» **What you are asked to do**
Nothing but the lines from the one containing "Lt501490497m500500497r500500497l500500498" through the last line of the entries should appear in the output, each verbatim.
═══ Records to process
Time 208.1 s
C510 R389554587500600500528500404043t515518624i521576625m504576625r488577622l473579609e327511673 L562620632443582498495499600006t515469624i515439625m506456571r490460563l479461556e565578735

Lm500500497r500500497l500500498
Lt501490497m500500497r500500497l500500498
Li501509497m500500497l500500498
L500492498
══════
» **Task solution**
Lt501490497m500500497r500500497l500500498
Li501509497m500500497l500500498
L500492498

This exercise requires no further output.